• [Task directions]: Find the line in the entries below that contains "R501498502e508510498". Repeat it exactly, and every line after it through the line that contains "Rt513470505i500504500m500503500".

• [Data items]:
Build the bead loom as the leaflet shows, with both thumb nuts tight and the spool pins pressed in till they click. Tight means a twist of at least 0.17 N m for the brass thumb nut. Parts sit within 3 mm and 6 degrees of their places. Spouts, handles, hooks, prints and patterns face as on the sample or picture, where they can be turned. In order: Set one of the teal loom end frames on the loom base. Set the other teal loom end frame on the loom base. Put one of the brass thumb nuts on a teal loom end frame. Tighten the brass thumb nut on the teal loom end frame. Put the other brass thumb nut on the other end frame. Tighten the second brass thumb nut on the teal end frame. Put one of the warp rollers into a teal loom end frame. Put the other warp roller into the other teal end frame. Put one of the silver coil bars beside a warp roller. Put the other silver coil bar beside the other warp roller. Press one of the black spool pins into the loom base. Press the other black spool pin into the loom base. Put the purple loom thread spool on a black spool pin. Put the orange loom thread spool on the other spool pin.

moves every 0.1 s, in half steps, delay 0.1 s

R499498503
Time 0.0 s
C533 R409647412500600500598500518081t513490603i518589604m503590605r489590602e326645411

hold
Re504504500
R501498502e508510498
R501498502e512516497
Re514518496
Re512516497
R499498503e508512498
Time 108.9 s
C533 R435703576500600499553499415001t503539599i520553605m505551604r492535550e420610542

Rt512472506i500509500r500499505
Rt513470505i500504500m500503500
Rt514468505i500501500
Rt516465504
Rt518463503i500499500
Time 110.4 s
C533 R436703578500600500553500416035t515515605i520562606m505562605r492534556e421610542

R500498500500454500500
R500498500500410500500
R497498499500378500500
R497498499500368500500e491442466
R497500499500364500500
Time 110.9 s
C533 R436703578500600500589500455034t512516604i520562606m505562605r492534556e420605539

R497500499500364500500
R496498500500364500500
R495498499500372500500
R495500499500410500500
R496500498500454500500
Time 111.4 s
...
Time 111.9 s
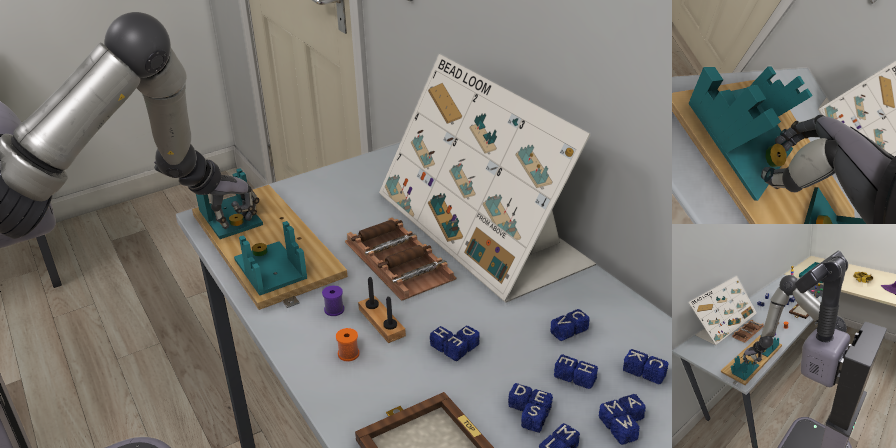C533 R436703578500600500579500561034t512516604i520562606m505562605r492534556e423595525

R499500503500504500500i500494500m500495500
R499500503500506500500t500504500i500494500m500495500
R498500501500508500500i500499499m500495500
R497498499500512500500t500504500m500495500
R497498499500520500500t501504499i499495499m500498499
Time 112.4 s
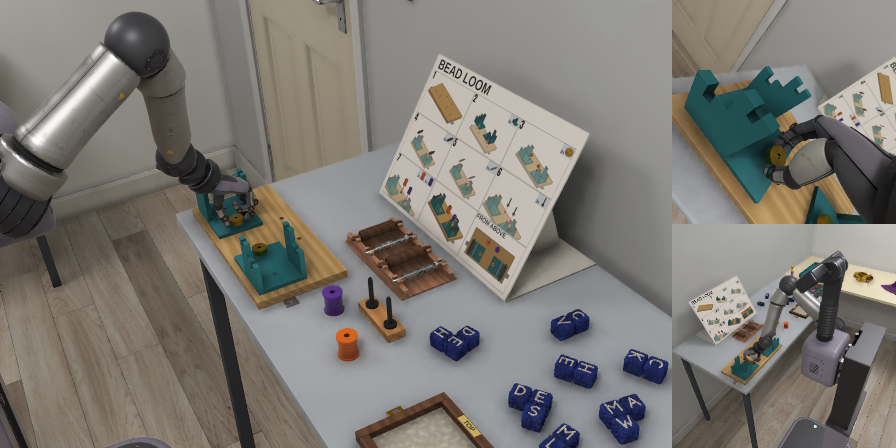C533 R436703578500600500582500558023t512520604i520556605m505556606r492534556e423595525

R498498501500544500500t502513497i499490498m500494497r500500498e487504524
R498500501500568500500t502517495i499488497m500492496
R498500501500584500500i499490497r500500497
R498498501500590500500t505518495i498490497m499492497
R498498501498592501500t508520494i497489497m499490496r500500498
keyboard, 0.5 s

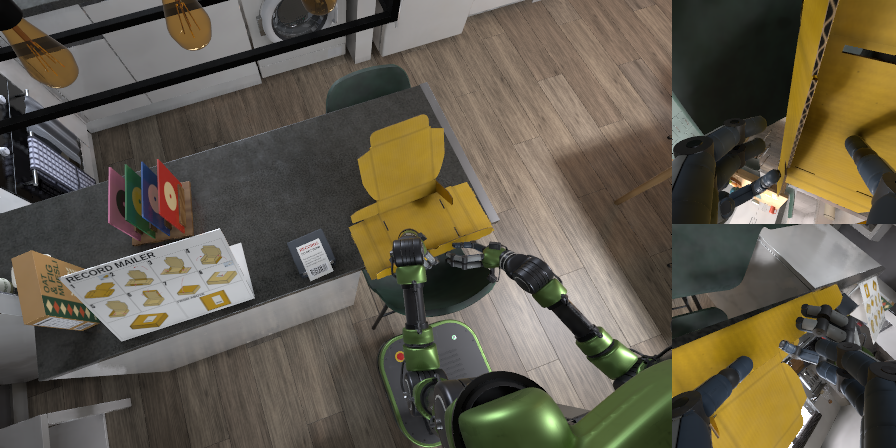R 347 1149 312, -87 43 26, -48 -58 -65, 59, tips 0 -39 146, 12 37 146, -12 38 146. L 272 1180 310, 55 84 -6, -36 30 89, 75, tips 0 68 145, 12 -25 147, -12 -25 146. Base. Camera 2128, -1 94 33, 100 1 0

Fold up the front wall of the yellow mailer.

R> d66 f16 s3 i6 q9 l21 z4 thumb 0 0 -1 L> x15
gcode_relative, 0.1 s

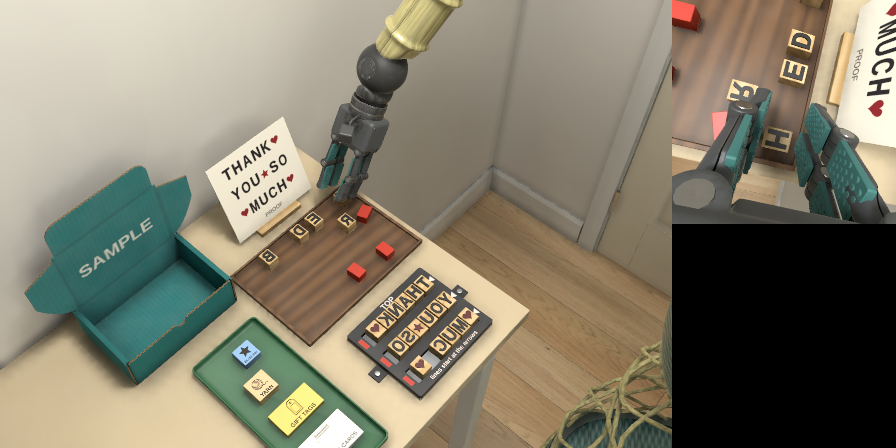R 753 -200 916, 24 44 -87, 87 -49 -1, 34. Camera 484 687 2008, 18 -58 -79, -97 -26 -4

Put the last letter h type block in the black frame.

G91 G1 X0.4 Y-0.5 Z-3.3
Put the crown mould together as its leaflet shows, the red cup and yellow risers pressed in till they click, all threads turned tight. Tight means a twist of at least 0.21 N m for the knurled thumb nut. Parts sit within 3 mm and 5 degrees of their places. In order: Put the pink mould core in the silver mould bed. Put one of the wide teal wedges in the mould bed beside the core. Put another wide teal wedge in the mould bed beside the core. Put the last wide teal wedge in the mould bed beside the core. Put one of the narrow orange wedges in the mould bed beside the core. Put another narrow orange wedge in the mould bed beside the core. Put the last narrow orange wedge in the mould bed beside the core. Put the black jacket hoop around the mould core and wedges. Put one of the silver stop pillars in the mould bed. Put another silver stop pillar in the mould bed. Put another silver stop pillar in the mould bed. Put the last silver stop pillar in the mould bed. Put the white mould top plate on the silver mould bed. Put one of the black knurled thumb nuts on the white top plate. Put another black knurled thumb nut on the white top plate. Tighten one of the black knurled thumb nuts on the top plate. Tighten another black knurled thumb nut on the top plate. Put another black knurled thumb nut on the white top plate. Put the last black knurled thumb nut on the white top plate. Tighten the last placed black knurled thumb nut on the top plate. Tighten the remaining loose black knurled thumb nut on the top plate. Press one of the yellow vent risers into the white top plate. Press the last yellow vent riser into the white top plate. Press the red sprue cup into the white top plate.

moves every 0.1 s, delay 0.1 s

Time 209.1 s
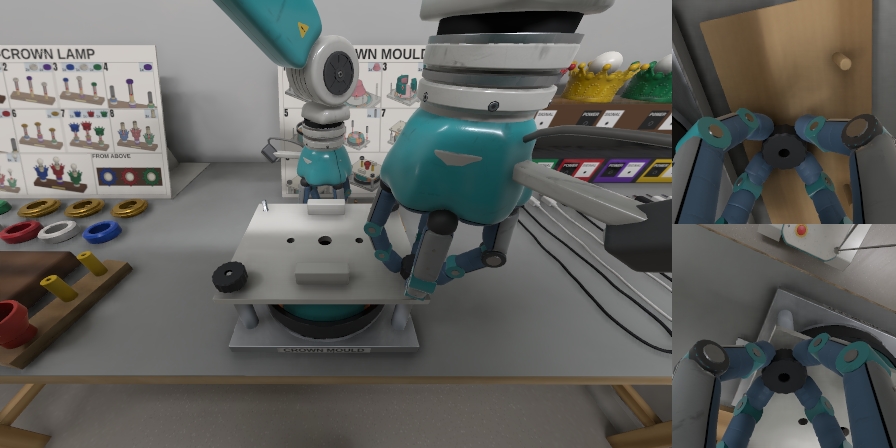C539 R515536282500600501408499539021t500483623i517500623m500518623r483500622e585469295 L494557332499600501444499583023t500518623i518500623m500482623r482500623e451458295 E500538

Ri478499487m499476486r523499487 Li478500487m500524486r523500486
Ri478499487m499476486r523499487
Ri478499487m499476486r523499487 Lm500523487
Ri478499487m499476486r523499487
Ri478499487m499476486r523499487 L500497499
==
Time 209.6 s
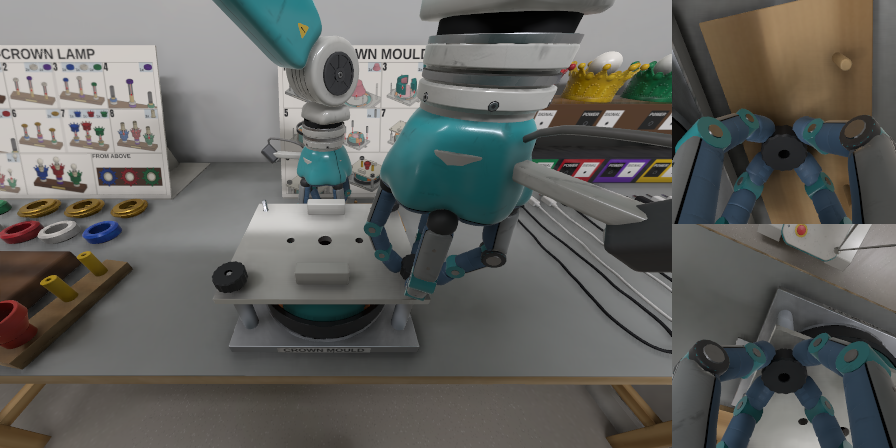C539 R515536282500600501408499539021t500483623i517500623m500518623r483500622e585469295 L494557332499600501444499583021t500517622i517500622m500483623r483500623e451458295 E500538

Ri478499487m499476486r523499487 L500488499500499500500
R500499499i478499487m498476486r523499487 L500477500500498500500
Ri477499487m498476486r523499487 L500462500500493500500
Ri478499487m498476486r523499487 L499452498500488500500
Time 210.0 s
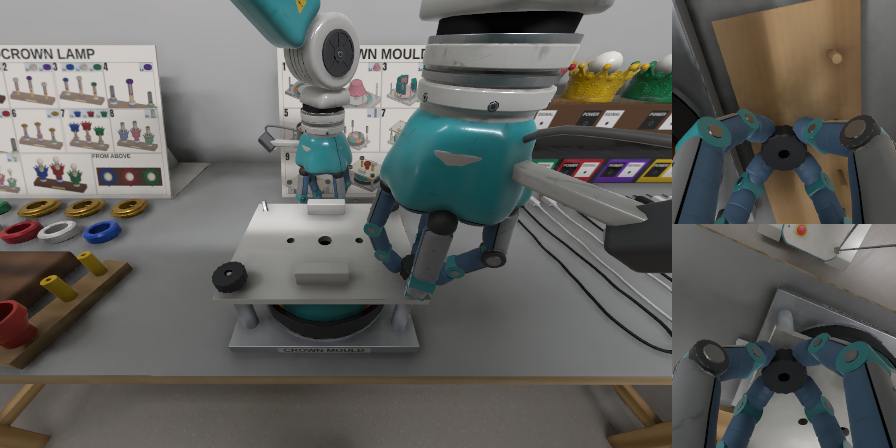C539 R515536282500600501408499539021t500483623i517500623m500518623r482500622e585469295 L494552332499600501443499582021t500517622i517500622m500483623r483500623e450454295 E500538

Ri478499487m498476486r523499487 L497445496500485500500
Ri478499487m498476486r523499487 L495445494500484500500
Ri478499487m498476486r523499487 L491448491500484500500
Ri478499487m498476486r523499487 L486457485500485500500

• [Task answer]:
R501498502e508510498
R501498502e512516497
Re514518496
Re512516497
R499498503e508512498
Time 108.9 s
C533 R435703576500600499553499415001t503539599i520553605m505551604r492535550e420610542

Rt512472506i500509500r500499505
Rt513470505i500504500m500503500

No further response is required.